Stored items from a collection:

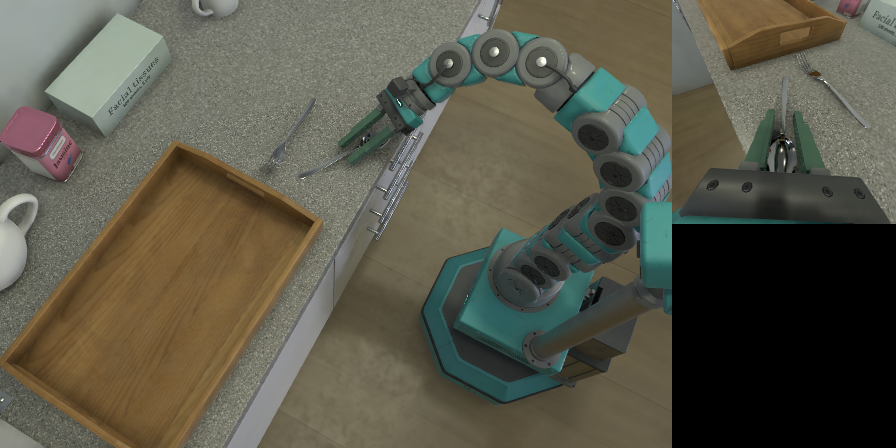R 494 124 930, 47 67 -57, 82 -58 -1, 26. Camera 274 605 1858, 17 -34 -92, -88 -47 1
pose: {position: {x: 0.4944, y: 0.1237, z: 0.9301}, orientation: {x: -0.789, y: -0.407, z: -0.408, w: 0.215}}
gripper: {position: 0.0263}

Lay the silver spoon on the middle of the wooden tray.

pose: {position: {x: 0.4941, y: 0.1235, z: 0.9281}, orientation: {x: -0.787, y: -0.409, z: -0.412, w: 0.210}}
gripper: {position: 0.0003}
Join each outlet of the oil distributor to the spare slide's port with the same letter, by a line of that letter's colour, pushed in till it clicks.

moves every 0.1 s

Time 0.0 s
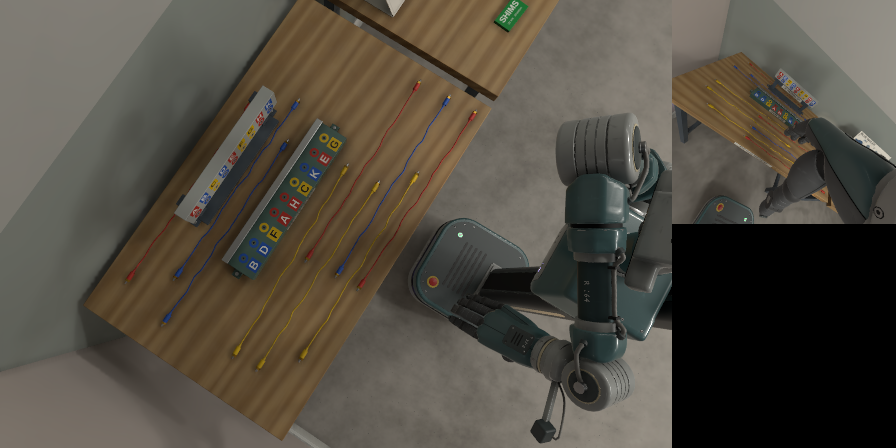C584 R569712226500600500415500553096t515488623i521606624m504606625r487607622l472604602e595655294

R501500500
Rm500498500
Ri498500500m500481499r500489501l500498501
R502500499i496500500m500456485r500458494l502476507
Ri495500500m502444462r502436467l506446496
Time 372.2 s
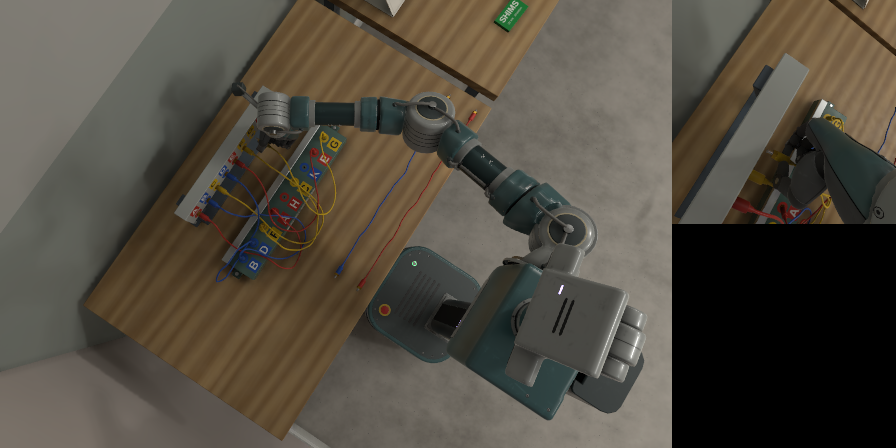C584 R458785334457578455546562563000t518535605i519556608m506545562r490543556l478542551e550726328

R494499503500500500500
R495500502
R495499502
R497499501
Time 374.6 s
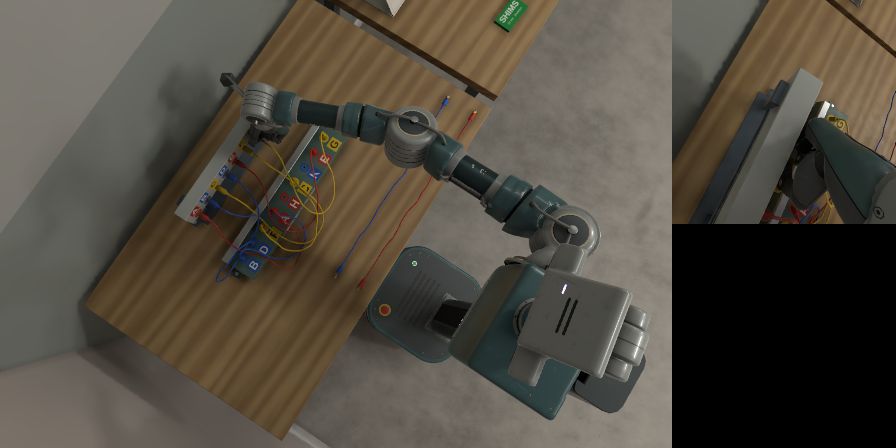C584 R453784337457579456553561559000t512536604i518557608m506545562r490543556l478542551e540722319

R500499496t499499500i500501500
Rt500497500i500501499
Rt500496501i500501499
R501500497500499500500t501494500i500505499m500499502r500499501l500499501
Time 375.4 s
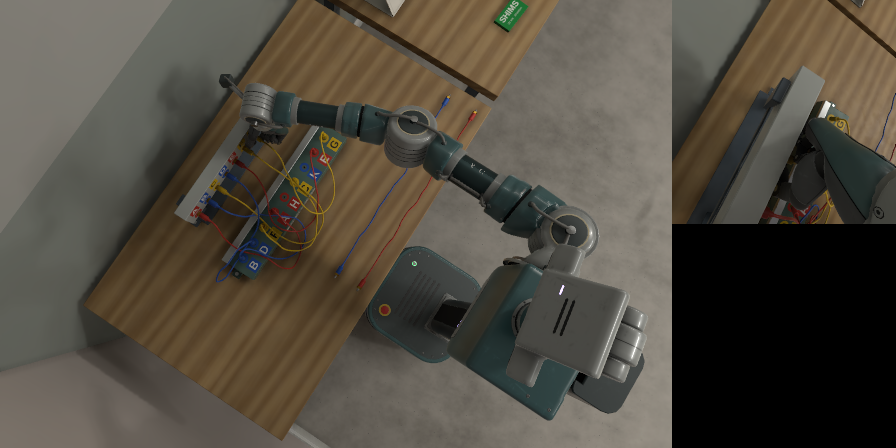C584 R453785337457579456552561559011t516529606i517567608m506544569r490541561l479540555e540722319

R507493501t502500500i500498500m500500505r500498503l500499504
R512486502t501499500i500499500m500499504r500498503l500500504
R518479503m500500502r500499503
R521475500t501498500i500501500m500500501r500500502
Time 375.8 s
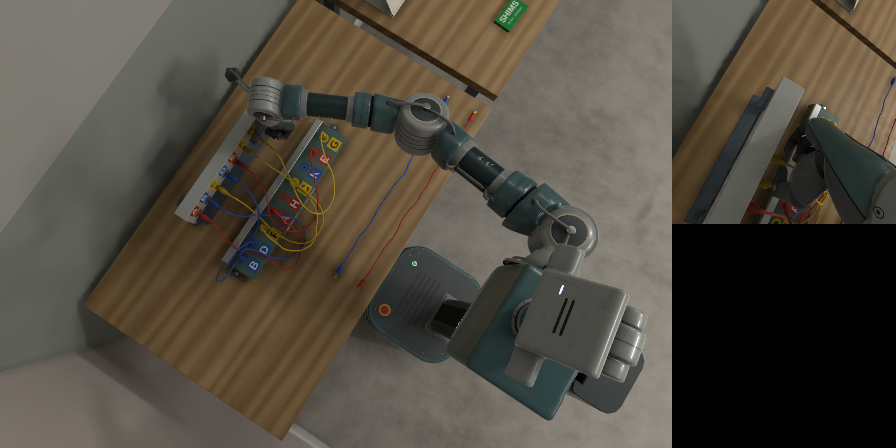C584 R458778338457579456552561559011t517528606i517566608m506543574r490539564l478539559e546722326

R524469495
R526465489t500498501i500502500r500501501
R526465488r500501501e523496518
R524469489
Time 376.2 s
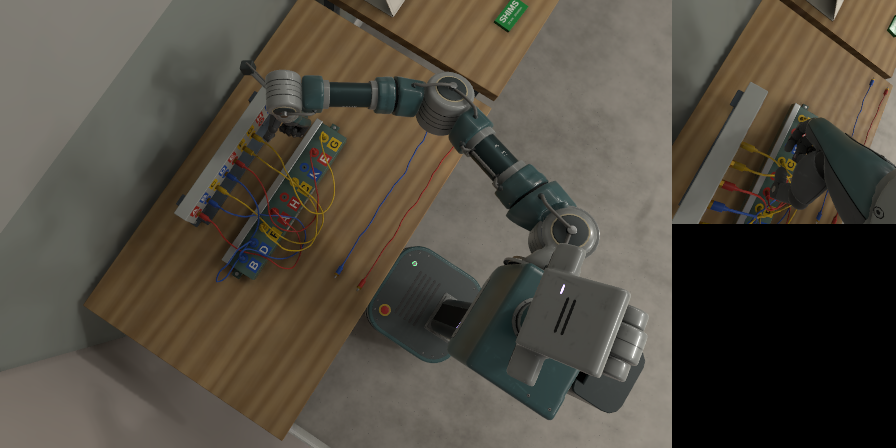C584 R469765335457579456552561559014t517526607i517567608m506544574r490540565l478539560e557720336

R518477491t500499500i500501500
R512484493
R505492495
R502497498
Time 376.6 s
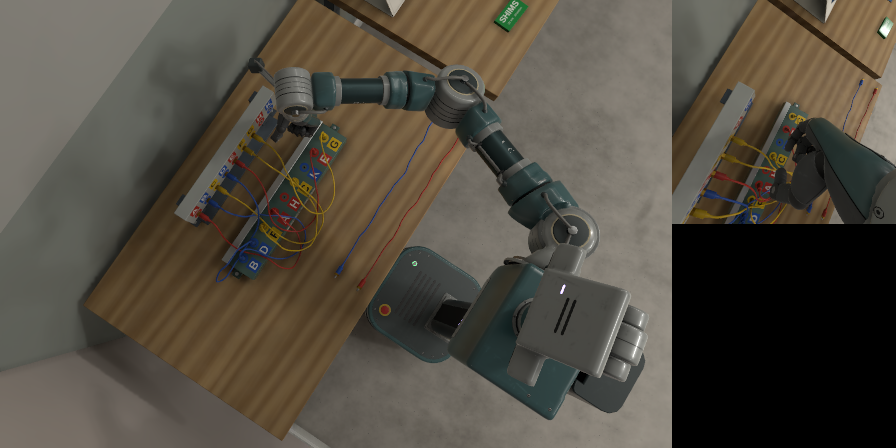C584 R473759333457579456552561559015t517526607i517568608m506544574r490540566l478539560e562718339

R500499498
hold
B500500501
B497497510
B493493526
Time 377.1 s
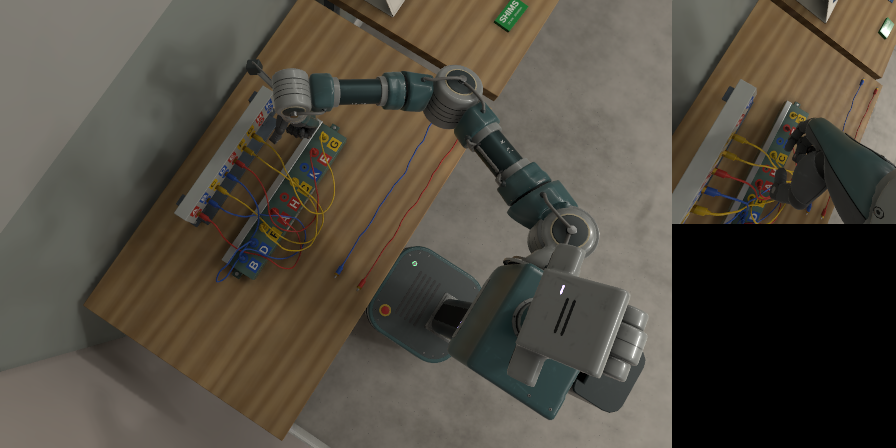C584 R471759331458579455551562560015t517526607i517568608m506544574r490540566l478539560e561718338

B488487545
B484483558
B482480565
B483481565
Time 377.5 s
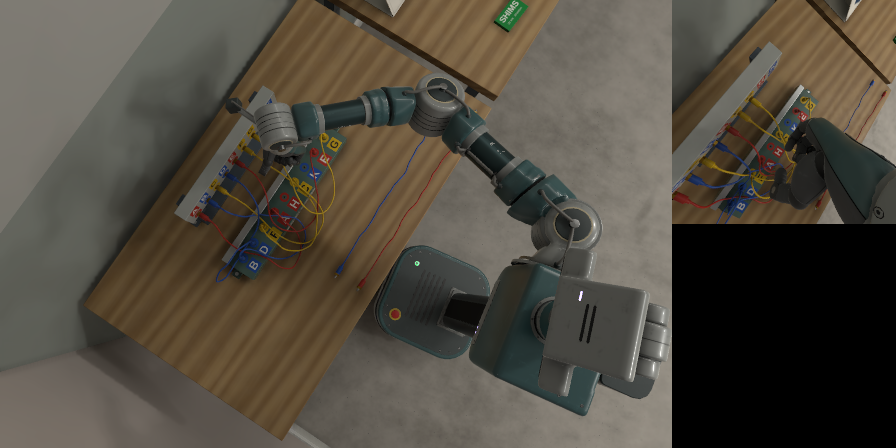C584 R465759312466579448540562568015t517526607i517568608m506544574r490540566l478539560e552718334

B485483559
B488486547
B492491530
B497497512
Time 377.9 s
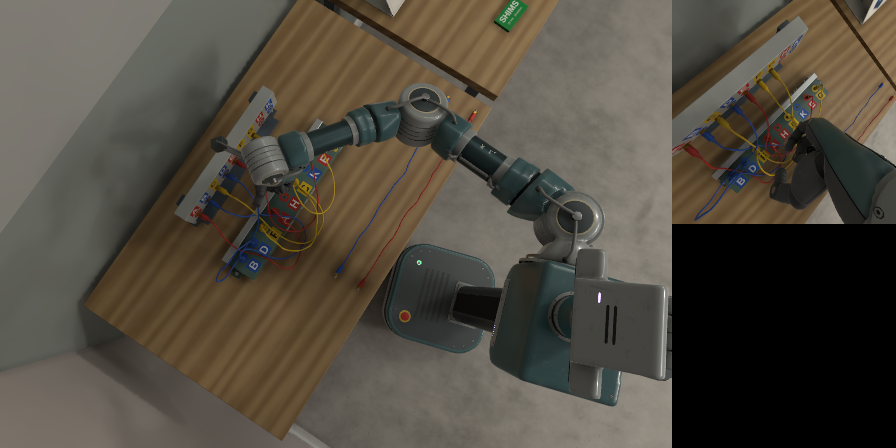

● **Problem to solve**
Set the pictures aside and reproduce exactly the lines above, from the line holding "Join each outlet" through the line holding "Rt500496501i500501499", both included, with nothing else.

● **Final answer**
Join each outlet of the oil distributor to the spare slide's port with the same letter, by a line of that letter's colour, pushed in till it clicks.

moves every 0.1 s

Time 0.0 s
C584 R569712226500600500415500553096t515488623i521606624m504606625r487607622l472604602e595655294

R501500500
Rm500498500
Ri498500500m500481499r500489501l500498501
R502500499i496500500m500456485r500458494l502476507
Ri495500500m502444462r502436467l506446496
Time 372.2 s
C584 R458785334457578455546562563000t518535605i519556608m506545562r490543556l478542551e550726328

R494499503500500500500
R495500502
R495499502
R497499501
Time 374.6 s
C584 R453784337457579456553561559000t512536604i518557608m506545562r490543556l478542551e540722319

R500499496t499499500i500501500
Rt500497500i500501499
Rt500496501i500501499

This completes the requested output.